En las Escrituras hablan de ‘no hacer al prójimo lo que no quieres que el prójimo te haga a ti '.
La llana y pura realidad de lo planteado en el párrafo precedente es que la mayoría está de acuerdo con ello; pero qué curioso... que lo vean claro cuando se trata del comportamiento y acción entre personas, pero no lo ven igual cuando se trata de la relación entre los ciudadanos y el Estado. Es decir, que está mal que el vecino te dé órdenes o quite dinero, pero si es el Estado entonces está bien. ¿Cómo explicamos eso?
Los humanos en nuestra trata con los demás establecemos precios y demás por lo que compramos y vendemos, pero de pronto aparece el Gobierno para decir que en tal o cual caso ya no; compungiendo a unos, imponiendo condiciones para su negocio, bajo la baladí excusa de un ‘interés social ' nebuloso que en realidad significa que el legislador o la autoridad del caso quiere ganar votos.
Ejemplos sobran, pero la reciente ley de estacionamientos es prueba de una mentalidad estatista desbocada; pues la función de Gobierno no es la de dictarnos cómo conducir nuestros asuntos, sino de velar porque unos no ejerzan compulsión sobre otros.
Entonces, ¿qué ocurre cuando el camino se nos dicta y resulta que ese camino nos conduce al descalabro? ¿Acaso el Estado sale a pedir perdón y a resarcir daños? Lo típico es que el politicastro simplemente diga que tu fracaso se debe a tu incompetencia; pero si logras éxito, ello se le atribuye al Estado. ¡Qué lindo!
A todo esto, muchos opinan que dar libertad de acción al pueblo es peligroso.
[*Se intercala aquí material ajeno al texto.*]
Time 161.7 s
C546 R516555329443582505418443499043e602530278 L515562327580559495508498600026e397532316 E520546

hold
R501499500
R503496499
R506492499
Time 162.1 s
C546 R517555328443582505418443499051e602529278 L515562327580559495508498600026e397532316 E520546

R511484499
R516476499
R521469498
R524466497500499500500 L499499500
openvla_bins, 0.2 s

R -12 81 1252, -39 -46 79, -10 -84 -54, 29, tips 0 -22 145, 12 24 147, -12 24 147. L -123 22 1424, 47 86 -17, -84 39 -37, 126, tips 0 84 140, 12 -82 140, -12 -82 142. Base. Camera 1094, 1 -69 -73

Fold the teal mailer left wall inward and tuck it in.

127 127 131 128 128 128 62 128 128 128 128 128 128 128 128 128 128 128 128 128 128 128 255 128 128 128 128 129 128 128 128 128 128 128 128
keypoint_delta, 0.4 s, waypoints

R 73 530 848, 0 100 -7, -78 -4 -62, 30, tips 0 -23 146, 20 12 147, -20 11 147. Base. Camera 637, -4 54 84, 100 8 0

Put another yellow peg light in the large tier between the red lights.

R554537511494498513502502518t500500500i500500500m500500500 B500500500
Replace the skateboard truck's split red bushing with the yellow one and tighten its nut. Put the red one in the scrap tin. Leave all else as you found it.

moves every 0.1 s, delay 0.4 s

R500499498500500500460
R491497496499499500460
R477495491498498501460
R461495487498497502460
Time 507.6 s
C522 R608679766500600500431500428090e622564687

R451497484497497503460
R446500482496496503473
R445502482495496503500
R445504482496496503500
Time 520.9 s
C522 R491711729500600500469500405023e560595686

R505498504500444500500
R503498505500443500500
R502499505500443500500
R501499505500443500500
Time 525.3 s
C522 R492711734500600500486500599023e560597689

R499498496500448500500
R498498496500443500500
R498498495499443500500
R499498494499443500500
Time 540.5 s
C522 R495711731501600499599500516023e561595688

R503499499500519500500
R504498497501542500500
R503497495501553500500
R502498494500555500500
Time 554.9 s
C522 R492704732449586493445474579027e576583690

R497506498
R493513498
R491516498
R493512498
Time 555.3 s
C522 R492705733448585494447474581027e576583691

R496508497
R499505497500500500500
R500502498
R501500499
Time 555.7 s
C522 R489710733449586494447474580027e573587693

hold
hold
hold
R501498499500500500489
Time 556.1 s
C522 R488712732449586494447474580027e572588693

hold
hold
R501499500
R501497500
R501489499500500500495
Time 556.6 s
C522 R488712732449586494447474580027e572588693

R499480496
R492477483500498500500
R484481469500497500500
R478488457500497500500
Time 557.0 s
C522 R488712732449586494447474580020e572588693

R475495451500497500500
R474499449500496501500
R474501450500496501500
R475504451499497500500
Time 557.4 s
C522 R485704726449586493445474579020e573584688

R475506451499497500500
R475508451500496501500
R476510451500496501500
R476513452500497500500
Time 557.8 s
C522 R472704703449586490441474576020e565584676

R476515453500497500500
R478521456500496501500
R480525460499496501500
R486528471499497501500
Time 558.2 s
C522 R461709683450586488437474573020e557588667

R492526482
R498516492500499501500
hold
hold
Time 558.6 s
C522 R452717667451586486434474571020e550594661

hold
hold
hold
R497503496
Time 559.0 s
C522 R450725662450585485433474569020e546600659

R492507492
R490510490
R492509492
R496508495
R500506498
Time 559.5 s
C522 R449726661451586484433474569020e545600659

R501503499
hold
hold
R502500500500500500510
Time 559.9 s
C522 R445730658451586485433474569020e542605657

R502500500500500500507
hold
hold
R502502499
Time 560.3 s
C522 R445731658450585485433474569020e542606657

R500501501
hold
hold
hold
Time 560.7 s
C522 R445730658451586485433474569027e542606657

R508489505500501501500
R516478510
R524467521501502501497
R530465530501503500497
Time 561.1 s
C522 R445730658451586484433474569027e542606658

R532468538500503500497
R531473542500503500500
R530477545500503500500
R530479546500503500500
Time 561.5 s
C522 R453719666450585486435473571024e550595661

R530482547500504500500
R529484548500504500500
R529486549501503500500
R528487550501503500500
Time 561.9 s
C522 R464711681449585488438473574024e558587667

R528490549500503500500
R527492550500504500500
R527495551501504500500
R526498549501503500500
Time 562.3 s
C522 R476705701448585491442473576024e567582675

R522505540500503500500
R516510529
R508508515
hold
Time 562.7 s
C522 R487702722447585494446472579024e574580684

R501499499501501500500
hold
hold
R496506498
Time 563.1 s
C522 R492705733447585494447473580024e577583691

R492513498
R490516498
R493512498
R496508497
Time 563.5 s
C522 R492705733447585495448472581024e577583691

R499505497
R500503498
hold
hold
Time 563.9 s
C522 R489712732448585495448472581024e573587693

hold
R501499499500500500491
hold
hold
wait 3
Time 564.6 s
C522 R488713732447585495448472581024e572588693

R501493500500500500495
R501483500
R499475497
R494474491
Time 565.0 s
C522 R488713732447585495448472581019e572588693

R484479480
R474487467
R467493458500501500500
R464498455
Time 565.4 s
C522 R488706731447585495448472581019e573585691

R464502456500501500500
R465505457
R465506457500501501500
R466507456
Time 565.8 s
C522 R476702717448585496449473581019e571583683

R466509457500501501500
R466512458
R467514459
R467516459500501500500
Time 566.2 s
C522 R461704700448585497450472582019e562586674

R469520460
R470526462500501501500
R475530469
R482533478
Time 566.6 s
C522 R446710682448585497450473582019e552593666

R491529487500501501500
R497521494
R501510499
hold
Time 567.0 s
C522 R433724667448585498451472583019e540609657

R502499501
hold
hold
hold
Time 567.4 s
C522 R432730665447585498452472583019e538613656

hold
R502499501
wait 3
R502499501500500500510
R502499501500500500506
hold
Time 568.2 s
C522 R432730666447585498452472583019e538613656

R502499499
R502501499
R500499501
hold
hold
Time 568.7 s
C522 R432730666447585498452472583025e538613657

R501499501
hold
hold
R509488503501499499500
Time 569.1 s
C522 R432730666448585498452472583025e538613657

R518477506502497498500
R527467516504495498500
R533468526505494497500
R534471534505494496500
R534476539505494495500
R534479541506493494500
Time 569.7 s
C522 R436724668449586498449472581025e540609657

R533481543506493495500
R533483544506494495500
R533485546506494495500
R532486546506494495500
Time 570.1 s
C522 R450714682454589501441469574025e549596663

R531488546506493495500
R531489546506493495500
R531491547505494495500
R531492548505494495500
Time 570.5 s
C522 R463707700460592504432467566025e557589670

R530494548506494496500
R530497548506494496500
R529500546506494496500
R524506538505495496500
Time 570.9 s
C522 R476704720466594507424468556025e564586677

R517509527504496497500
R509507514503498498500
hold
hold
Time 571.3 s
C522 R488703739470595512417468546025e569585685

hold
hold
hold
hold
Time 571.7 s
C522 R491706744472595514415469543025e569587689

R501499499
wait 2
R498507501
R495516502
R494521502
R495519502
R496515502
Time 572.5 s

Más aún, muchos piensan que es necesario dirigir al rebaño incauto e ignorante. Y más allá hay quienes piensan que vivir en plena libertad es vivir al margen de la ley, lo cual es craso error. La misma Constitución señala que los ciudadanos podemos hacer todo lo que no está explícitamente prohibido. De hecho, vivir en plena libertad es vivir bajo la más elevada de las leyes; la de la Naturaleza de la Creación, que es la única que puede dar riqueza al hombre. Y en ese sentido Ralph Waldo Emerson sentenció: ‘Si algún hombre cree que esta ley es floja, veamos si puede vivir bajo sus mandamientos un solo día '.
Disminuir la libertad no conduce a la sabiduría, pues el hombre solo aprende como resultado de sus actos. No hacemos diestro al carpintero, si le atamos las manos. Y el padre que envía a su hijo a la escuela porque la ley lo obliga, pierde mérito. La historia está repleta de catástrofes originadas por el abuso del poder. Las Escrituras nos advierten los problemas de querer un rey, pero seguimos buscando falsos salvadores. Y a veces el rey se disfraza de una falsa democracia convertida en una dictadura de las mayorías; no para garantizar la libertad, sino para compeler a la minoría a sus deseos.
El gran reto es una educación libre de interferencias politiqueras.